Established as The Skamokawa Eagle in 1891
The biodiversity of two Northern Pacific salmon species may be at risk due to changes in ocean conditions at the equator, reports a study by the University of California, Davis.
In the study published in the journal Proceedings of the National Academy of Sciences http://www.pnas.org/ Aug. 3, researchers tracked the survival of chinook and coho salmon from hatcheries in North America between 1980 and 2006.
Before the 1990s, ocean survival rates of chinook and coho salmon varied separately from each other. However, the researchers were surprised to find that survival rates of the two species have since become increasingly similar.

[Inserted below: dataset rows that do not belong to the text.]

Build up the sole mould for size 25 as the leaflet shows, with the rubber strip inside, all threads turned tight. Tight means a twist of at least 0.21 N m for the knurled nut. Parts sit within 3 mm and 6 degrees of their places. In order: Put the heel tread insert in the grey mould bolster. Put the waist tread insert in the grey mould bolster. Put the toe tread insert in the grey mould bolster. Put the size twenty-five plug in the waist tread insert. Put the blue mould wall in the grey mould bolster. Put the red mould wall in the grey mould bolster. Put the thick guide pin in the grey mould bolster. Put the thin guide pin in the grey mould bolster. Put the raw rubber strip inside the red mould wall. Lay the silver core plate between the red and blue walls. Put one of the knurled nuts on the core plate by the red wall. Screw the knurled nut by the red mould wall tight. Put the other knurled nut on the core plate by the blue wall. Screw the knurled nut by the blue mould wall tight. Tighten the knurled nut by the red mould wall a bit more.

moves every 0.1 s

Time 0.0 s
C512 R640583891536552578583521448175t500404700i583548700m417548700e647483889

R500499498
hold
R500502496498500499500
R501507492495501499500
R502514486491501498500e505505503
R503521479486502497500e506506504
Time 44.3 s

"Two species that historically have had different responses and seem to be very different in their coastal-wide patterns now appear to be more synchronized," said lead author Patrick Kilduff, a postdoctoral scholar under Louis Botsford in the UC Davis Department of Wildlife, Fish and Conservation Biology at the time of the study. "When salmon populations are synchronized, it's either good for everyone or bad for everyone--similar to the stock market."
From an economic perspective, it means that when catch of one species is low, catch of the other also will tend to be low.

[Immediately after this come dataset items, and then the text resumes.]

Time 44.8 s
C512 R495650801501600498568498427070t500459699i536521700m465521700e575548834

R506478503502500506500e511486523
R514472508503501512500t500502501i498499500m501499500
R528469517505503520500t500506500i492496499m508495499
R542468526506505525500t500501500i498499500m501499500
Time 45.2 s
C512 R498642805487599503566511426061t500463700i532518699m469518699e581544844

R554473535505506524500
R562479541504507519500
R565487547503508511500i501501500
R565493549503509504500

This synchronous response to ocean conditions represents a loss in biological diversity that cannot be addressed directly by freshwater management actions, the study said.

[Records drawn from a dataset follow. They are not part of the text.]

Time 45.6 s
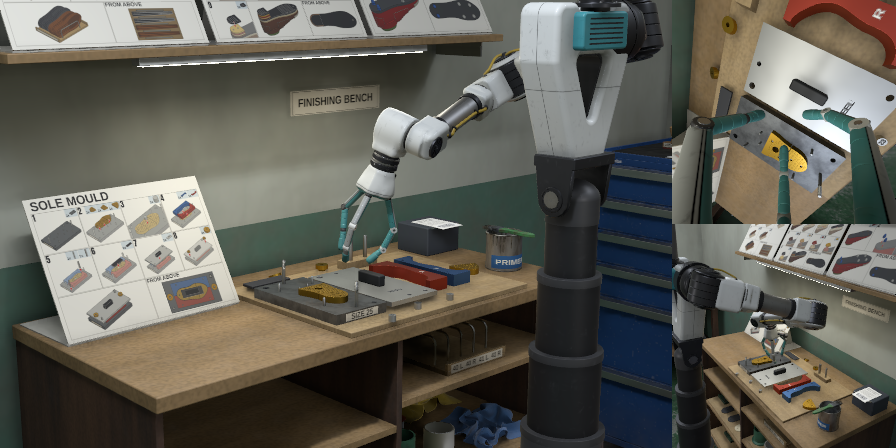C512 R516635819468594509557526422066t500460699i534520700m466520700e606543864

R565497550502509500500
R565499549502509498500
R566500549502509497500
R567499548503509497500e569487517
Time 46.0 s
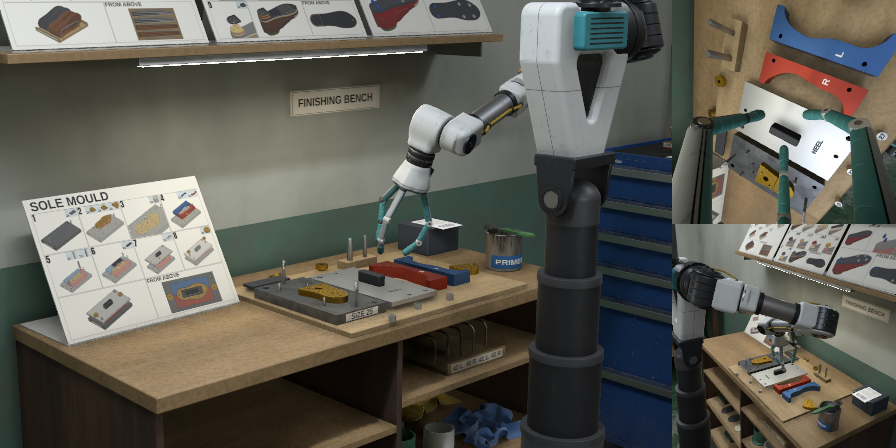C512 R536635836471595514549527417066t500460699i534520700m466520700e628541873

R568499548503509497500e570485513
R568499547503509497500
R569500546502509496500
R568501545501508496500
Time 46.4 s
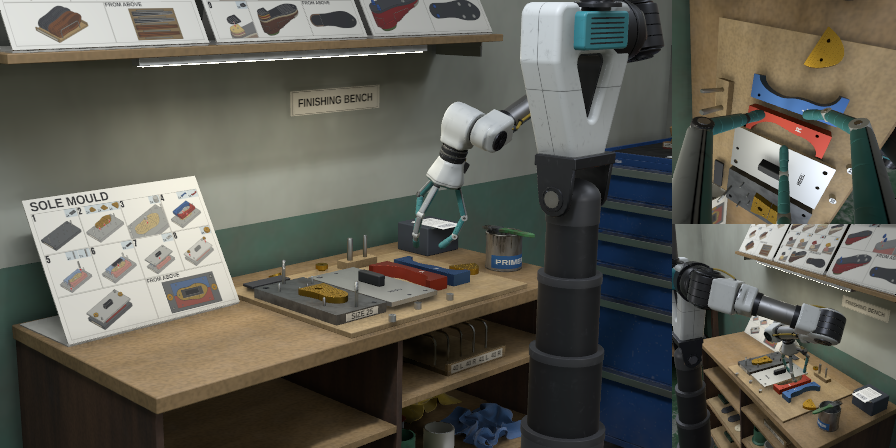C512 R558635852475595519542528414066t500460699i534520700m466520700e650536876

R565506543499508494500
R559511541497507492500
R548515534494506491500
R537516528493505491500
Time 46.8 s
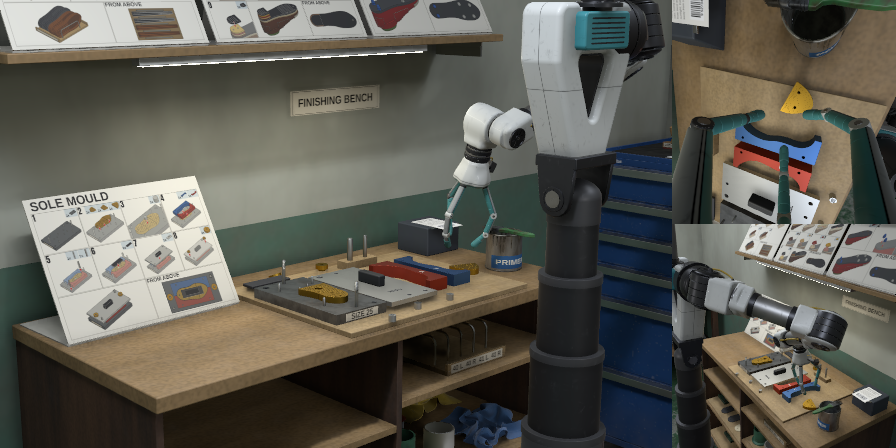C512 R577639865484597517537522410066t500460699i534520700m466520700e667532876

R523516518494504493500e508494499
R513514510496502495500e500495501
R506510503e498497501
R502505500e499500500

It's not yet well understood what is causing the increasing similarity, but the researchers said it could reflect a change in coastal ocean food-web linkages or perhaps a change in the salmon species themselves.
Historically, many Pacific salmon species were thought to be influenced by the Pacific Decadal Oscillation (PDO), an El Nino-associated eastern Pacific warming pattern. As the nature of El Niños has changed, another ocean indicator, the North Pacific Gyre Oscillation (NPGO) has grown increasingly important, but its impact on salmon was not well-understood.
This new study found that coho and chinook salmon survival rates along the West Coast are more strongly connected to the NPGO than to the PDO.
"Changes in equatorial conditions lead to more of the large-scale Pacific Ocean variability being explained by North Pacific Gyre Oscillation, and it's influencing the survival of salmon from Vancouver Island south to California," Kilduff said.